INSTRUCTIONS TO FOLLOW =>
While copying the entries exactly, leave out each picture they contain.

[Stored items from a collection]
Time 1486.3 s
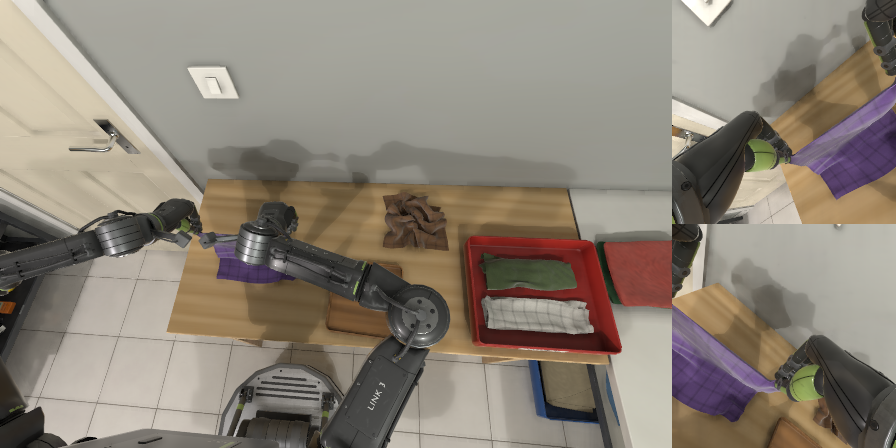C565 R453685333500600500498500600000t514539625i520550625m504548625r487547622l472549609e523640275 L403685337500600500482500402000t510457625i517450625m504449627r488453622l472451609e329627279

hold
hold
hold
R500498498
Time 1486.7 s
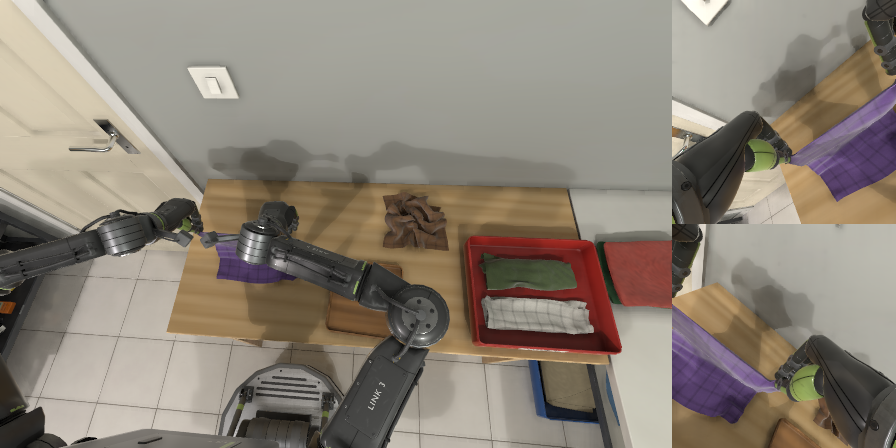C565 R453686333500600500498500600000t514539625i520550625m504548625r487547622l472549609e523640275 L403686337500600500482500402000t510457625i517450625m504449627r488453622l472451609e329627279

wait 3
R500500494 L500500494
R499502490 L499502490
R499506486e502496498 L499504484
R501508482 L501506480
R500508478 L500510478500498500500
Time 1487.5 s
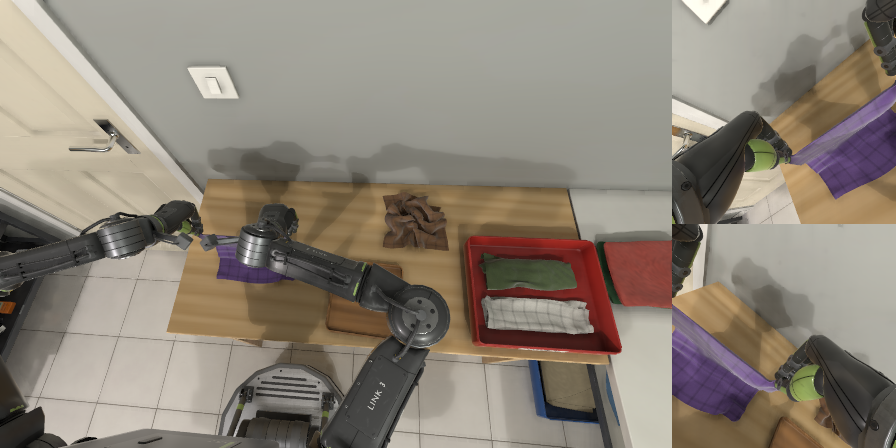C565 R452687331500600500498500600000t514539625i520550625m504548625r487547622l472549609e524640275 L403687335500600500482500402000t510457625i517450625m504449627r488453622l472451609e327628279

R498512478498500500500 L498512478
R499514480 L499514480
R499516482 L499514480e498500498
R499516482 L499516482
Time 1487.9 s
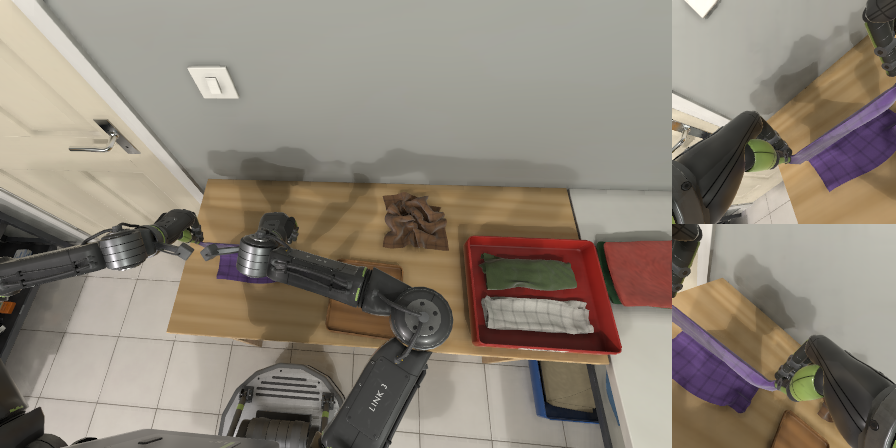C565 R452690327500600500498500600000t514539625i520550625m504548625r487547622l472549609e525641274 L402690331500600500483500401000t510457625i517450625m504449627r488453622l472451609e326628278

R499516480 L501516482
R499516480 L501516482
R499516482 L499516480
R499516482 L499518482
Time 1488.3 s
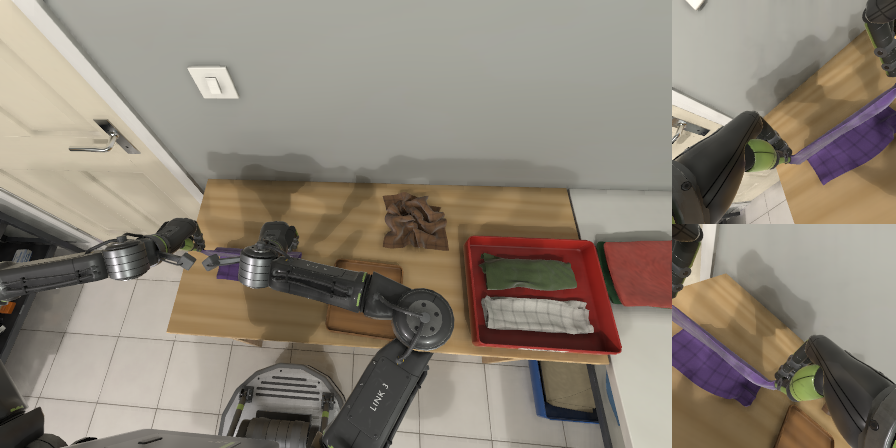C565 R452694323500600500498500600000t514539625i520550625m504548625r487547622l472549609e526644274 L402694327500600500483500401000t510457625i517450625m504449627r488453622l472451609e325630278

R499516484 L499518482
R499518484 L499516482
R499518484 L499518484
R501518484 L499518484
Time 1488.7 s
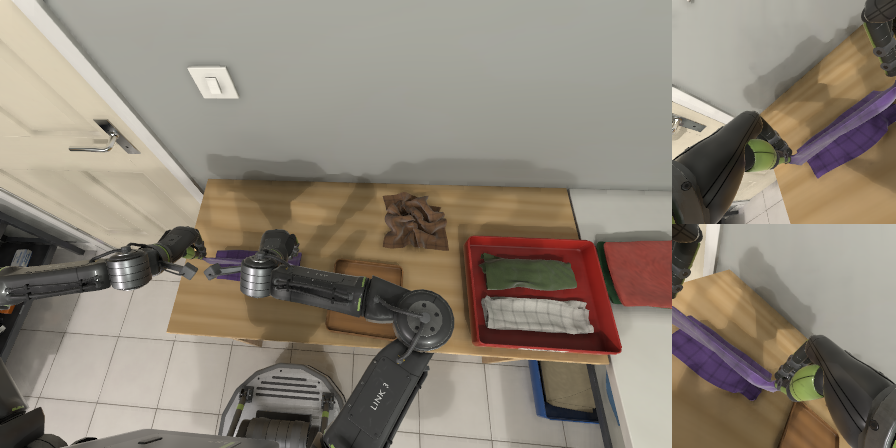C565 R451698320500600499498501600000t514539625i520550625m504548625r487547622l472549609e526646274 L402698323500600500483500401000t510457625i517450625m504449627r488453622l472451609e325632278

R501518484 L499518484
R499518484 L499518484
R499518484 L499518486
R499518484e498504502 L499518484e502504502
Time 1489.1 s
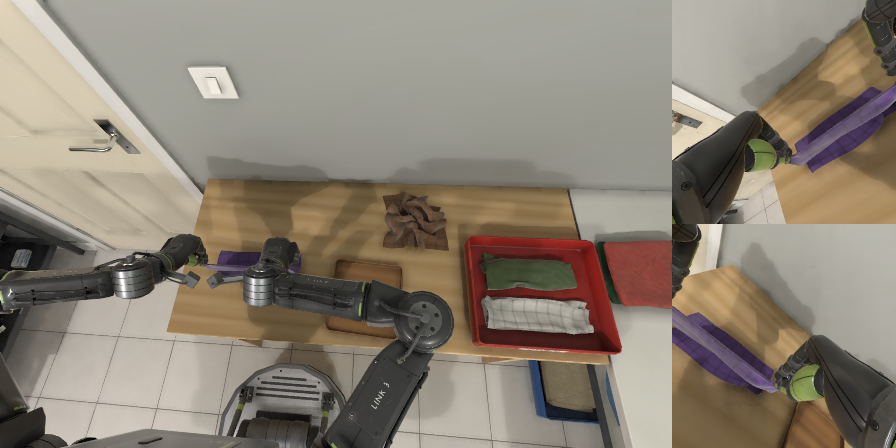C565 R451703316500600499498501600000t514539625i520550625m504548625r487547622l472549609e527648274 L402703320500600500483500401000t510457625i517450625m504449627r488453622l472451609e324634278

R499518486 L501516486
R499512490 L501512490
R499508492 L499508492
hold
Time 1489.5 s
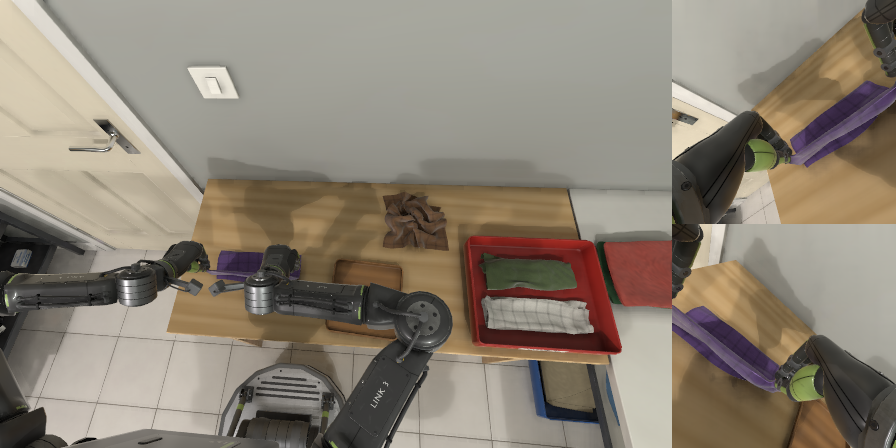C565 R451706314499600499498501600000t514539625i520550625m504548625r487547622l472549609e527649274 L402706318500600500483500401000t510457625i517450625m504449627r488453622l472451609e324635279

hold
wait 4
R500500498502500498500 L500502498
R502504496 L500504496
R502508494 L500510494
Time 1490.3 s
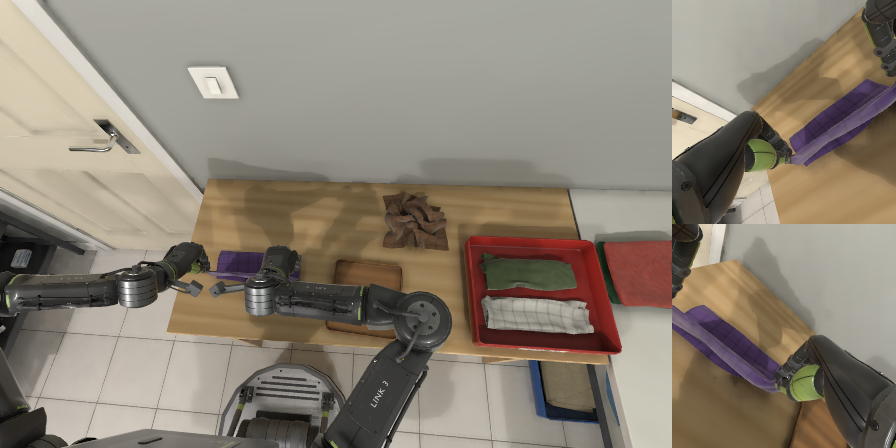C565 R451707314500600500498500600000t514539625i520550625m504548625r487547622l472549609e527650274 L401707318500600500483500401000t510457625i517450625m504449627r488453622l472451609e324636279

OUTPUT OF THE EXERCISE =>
Time 1486.3 s
C565 R453685333500600500498500600000t514539625i520550625m504548625r487547622l472549609e523640275 L403685337500600500482500402000t510457625i517450625m504449627r488453622l472451609e329627279

hold
hold
hold
R500498498
Time 1486.7 s
C565 R453686333500600500498500600000t514539625i520550625m504548625r487547622l472549609e523640275 L403686337500600500482500402000t510457625i517450625m504449627r488453622l472451609e329627279

wait 3
R500500494 L500500494
R499502490 L499502490
R499506486e502496498 L499504484
R501508482 L501506480
R500508478 L500510478500498500500
Time 1487.5 s
C565 R452687331500600500498500600000t514539625i520550625m504548625r487547622l472549609e524640275 L403687335500600500482500402000t510457625i517450625m504449627r488453622l472451609e327628279

R498512478498500500500 L498512478
R499514480 L499514480
R499516482 L499514480e498500498
R499516482 L499516482
Time 1487.9 s
C565 R452690327500600500498500600000t514539625i520550625m504548625r487547622l472549609e525641274 L402690331500600500483500401000t510457625i517450625m504449627r488453622l472451609e326628278

R499516480 L501516482
R499516480 L501516482
R499516482 L499516480
R499516482 L499518482
Time 1488.3 s
C565 R452694323500600500498500600000t514539625i520550625m504548625r487547622l472549609e526644274 L402694327500600500483500401000t510457625i517450625m504449627r488453622l472451609e325630278

R499516484 L499518482
R499518484 L499516482
R499518484 L499518484
R501518484 L499518484
Time 1488.7 s
C565 R451698320500600499498501600000t514539625i520550625m504548625r487547622l472549609e526646274 L402698323500600500483500401000t510457625i517450625m504449627r488453622l472451609e325632278

R501518484 L499518484
R499518484 L499518484
R499518484 L499518486
R499518484e498504502 L499518484e502504502
Time 1489.1 s
C565 R451703316500600499498501600000t514539625i520550625m504548625r487547622l472549609e527648274 L402703320500600500483500401000t510457625i517450625m504449627r488453622l472451609e324634278

R499518486 L501516486
R499512490 L501512490
R499508492 L499508492
hold
Time 1489.5 s
C565 R451706314499600499498501600000t514539625i520550625m504548625r487547622l472549609e527649274 L402706318500600500483500401000t510457625i517450625m504449627r488453622l472451609e324635279

hold
wait 4
R500500498502500498500 L500502498
R502504496 L500504496
R502508494 L500510494
Time 1490.3 s
C565 R451707314500600500498500600000t514539625i520550625m504548625r487547622l472549609e527650274 L401707318500600500483500401000t510457625i517450625m504449627r488453622l472451609e324636279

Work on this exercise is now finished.